Category | Applications | Methods | Languages |
---|---|---|---|
Text Classification | Topic Classification | BERT, XLNet, RoBERTa, DistilBERT | en, hi, ar |
Named Entity Recognition | Wikipedia NER | BERT | en |
Entailment | MultiNLI Natural Language Inference | BERT, XLNet | en |
Question Answering | SQuAD | BiDAF, BERT, XLNet, DistilBERT | en |
Sentence Similarity | STS Benchmark | BERT, GenSen | en |
Embeddings | Custom Embeddings Training | Word2Vec, fastText, GloVe | en |
Annotation | Text Annotation | Doccano | en |
Model Explainability | DNN Layer Explanation | DUUDNM (Guan et al.) | en |
The examples and utilities of the Microsoft NLP Recipes repository are focused with the following goals in mind to address these issues:
- Walk through NLP scenarios: These are common scenarios that are popular within the research community. The repository provides walkthrough examples within each scenario that show how once can get started with custom modeling and sample datasets.

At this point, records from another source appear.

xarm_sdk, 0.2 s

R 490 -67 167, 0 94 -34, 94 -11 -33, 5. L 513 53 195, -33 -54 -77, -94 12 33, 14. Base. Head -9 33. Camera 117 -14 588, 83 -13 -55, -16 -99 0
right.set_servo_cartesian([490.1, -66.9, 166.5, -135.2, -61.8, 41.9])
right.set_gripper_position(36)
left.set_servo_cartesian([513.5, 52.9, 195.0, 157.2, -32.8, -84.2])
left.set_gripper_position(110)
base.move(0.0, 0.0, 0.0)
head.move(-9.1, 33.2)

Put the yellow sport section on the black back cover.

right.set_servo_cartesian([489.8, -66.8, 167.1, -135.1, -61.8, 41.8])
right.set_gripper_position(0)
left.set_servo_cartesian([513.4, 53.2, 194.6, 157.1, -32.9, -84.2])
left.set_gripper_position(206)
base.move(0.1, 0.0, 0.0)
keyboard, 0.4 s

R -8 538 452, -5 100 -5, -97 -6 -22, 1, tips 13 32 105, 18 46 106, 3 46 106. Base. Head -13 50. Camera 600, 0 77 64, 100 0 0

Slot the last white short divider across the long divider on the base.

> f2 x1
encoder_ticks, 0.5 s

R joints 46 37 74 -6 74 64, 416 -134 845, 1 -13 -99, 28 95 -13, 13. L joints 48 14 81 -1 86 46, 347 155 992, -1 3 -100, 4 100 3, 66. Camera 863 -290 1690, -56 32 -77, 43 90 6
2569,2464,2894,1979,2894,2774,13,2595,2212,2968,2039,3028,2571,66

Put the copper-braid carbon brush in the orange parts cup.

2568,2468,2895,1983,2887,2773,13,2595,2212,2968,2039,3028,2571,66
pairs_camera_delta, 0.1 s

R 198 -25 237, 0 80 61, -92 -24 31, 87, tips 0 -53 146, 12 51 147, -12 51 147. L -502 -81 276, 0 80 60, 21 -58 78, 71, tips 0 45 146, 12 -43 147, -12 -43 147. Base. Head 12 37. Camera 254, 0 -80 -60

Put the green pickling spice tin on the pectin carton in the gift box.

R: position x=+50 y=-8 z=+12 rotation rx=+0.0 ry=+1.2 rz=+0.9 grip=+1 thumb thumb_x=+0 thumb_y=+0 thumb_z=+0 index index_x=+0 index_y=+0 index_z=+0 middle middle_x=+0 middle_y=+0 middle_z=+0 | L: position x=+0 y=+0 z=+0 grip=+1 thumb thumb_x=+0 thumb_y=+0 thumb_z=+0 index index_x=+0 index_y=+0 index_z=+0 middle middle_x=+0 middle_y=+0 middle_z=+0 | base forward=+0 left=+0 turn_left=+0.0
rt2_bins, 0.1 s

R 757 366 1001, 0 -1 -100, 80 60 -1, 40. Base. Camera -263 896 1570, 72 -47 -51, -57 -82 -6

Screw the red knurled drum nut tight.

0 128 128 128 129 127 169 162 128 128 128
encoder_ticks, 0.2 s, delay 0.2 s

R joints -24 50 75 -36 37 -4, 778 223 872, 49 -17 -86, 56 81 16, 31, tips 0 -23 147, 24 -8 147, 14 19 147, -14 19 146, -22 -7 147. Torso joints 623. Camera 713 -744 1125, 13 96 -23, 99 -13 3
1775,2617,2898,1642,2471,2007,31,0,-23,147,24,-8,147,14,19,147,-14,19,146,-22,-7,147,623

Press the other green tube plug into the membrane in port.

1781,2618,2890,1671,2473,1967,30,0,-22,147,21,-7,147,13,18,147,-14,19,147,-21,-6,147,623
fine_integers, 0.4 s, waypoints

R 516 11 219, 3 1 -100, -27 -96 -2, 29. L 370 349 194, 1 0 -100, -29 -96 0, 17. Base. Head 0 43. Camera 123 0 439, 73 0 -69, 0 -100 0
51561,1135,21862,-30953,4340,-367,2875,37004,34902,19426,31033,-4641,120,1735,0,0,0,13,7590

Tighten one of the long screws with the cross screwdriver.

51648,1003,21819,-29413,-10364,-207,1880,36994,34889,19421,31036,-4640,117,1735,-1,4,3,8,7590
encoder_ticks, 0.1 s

- Ease use of SOTA algorithms: The utility functions includes easy-to-use wrappers of SOTA algorithms that dominate popular benchmarks like GLUE and SQuAD and provide an easy way to switch between them. With contributions from the community, we expect the latest algorithms to be included as they make their way up in the leaderboard. This gives the users easy access to the latest algorithms and reduces the friction when a new model is added.
- Global Language Support: Open source technologies like BERT, XLNet, and other transformer-based models, support 100+ languages and allow implementation of all the NLP scenarios across these languages. The datasets are hard to find, though, so we provide example notebooks and sample datasets on non-English languages such as Hindi, Arabic, and Chinese showing the implementation of NLP scenarios on sample datasets.
- Ease the use of common datasets: The repository has documentation and provides utility functions to use common academic datasets such as the Microsoft Research Paraphrase Corpus and the The Multi-Genre NLI (MultiNLI) Corpus A list of the datasets can be found here.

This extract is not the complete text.